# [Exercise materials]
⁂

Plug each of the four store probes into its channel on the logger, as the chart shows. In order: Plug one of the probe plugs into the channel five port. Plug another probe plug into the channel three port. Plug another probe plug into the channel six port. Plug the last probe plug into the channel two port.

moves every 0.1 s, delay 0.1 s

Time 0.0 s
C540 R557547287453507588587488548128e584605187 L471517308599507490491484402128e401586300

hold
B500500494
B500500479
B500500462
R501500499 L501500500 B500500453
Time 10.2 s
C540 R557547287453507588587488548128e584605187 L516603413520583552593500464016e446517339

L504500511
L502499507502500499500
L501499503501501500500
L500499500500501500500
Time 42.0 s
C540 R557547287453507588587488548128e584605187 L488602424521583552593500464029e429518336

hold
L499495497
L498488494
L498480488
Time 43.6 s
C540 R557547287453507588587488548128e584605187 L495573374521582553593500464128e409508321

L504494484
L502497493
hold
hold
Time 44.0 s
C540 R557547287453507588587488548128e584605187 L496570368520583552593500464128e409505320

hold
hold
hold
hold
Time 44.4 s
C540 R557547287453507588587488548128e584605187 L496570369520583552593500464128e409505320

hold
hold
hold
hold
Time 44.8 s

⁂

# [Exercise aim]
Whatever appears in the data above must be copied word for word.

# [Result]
Plug each of the four store probes into its channel on the logger, as the chart shows. In order: Plug one of the probe plugs into the channel five port. Plug another probe plug into the channel three port. Plug another probe plug into the channel six port. Plug the last probe plug into the channel two port.

moves every 0.1 s, delay 0.1 s

Time 0.0 s
C540 R557547287453507588587488548128e584605187 L471517308599507490491484402128e401586300

hold
B500500494
B500500479
B500500462
R501500499 L501500500 B500500453
Time 10.2 s
C540 R557547287453507588587488548128e584605187 L516603413520583552593500464016e446517339

L504500511
L502499507502500499500
L501499503501501500500
L500499500500501500500
Time 42.0 s
C540 R557547287453507588587488548128e584605187 L488602424521583552593500464029e429518336

hold
L499495497
L498488494
L498480488
Time 43.6 s
C540 R557547287453507588587488548128e584605187 L495573374521582553593500464128e409508321

L504494484
L502497493
hold
hold
Time 44.0 s
C540 R557547287453507588587488548128e584605187 L496570368520583552593500464128e409505320

hold
hold
hold
hold
Time 44.4 s
C540 R557547287453507588587488548128e584605187 L496570369520583552593500464128e409505320

hold
hold
hold
hold
Time 44.8 s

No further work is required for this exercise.